Buying and selling designer clothing by collectors and fashion enthusiasts on the Internet is a longstanding practice. Fashion forums like Supefuture, Styleforum, and StyleZeitgeist, where these enthusiasts tend to congregate are invaluable assets for hunting down that long-coveted piece, called “the holy grail” in the forum parlance.
The forums, however, are, first and foremost, places for discussing fashion. They can be intimidating to the uninitiated because of the complex dynamics and the learning curve entering such places entails (this is why, despite their immense influence, you don’t see much about forums written in the fashion press). You either need to be knowledgeable about fashion or willing to take some heat during the learning process. But they also reward you with a wealth of information that enriches your understanding of fashion.
One of the things you learn on the forums is provenance of the items in which you initially might have taken only cursory interest, their construction methods, dyeing techniques, and the nature of materials. Most importantly, you learn about the designers’ ethos, philosophy, and his or her cultural influences. That is what gives clothing meaning and provides an emotional connection between the maker and the wearer. In the world full of stuff, forums give enthusiasts a reason to buy without feeling like a mere consumer. Remember, every decision to buy something is also a decision not to buy something else.
Enter Grailed, a website for buying and selling clothes, largely menswear, that at its core works like eBay. It is founded by people who learned the ropes from watching the classifieds sections of the aforementioned forums. Grailed is easy, because it necessitates none of the effort that learning the dynamics of a fashion forum does. For example, on StyleZeitgeist, we require members to have a one hundred post minimum before they are allowed to buy and sell in the classifieds. This is done in order to separate the true fashion enthusiasts from those who merely want to wear “cool shit” and from those who make a living by flipping fashion. None of this happens on Grailed, which is designed purely for buying and selling. A harmless idea on the surface, but by dispensing with discussion Grailed turns all fashion into mere commodity.

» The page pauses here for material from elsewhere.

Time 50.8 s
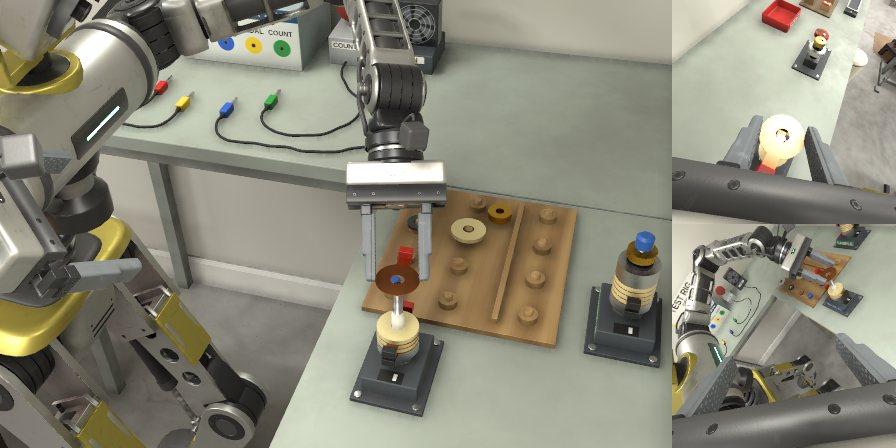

Fashion does not simply sell garments but also intrinsic attributes that make them desirable enough to demand a high price tag, whether it’s Japanese selvage denim or a Boris Bidjan Saberi leather jacket. Grailed devalues this by turning itself into a supermarket. That is a serious problem for the menswear avant-grade, which is predicated on creating a connection between the maker and the wearer. Without this connection, a garment is just a garment. And if this is bad for the avant-garde, it will sooner or later be bad for the rest of fashion. Because I know for a fact that members from mainstream fashion design teams, from the mighty Chanel down to the high street All Saints and via the contemporary brands like Helmut Lang and Rag & Bone feed off the ideas of the avant-garde designers in order to simplify them and dish them out to the public.
Surely, having a website like Grailed is a sign of the times. Today, young people, reared on the Internet, are interested in fashion on an unprecedented scale. Unfortunately, in many cases the mentality of these consumers does not extend much beyond wearing “cool shit,” whether by imitating Kanye West, queuing up for the latest Supreme drop, or saving money for a pair of used Rick Owens sneakers.
And just like their mentality is often short on meaning, their wallets are often short on cash. The complaint that I hear most these days is about the culture of “lowballing” – sending a ridiculously low offer for an item – that Grailed has perpetuated. During the era when the male fashion fans bought and sold on the forums they knew the value of the garments because they learned how they were made and by whom. Also, forum members tended to know each other and understood that lowballing is a sign of disrespect, and that a transaction is not just an exchange of money for goods.
No such qualms exist on Grailed, where only the dispassionate laws of capitalism rule. Oscar Wilde’s refrain, “Nowadays people know the price of everything and the value of nothing” has never sounded so prescient. Grailed turns sellers into mere merchants, buyers into mere deal-seeking consumers, and clothing into mere stuff.
Naturally, because Grailed is easy, it has attracted a large number of sellers who decided to drain their closets, further exacerbated by attention from the press. The result is a marketplace with too many sellers, and buyers who by and large neither have the means to buy designer clothes, nor the knowledge to truly appreciate them. Just one example – witness an Undercover parka that should be in a collection of any museum whose fashion curator is worth his chops – languishing on Grailed for a mere $171. Also, please note that the listing indicates, “105 people want this.” How did the secondhand market get to the point where 105 people cannot find $171 for a wool jacket that is a collector’s piece? Do all these people live off their parents’ allowance?
Those of you who have sucked in the laws of laissez faire with your mother’s milk can object all you want that all this emotional connection I talk about is mere sentimentality. But beware; the collapse of the secondary market for designer menswear that Grailed is precipitating may just well be the first domino in a chain that will end with avant-garde designers without a consumer base to support them, because Grailed has conditioned buyers that all clothing is just stuff to be consumed and that bargain-hunting is a god given right.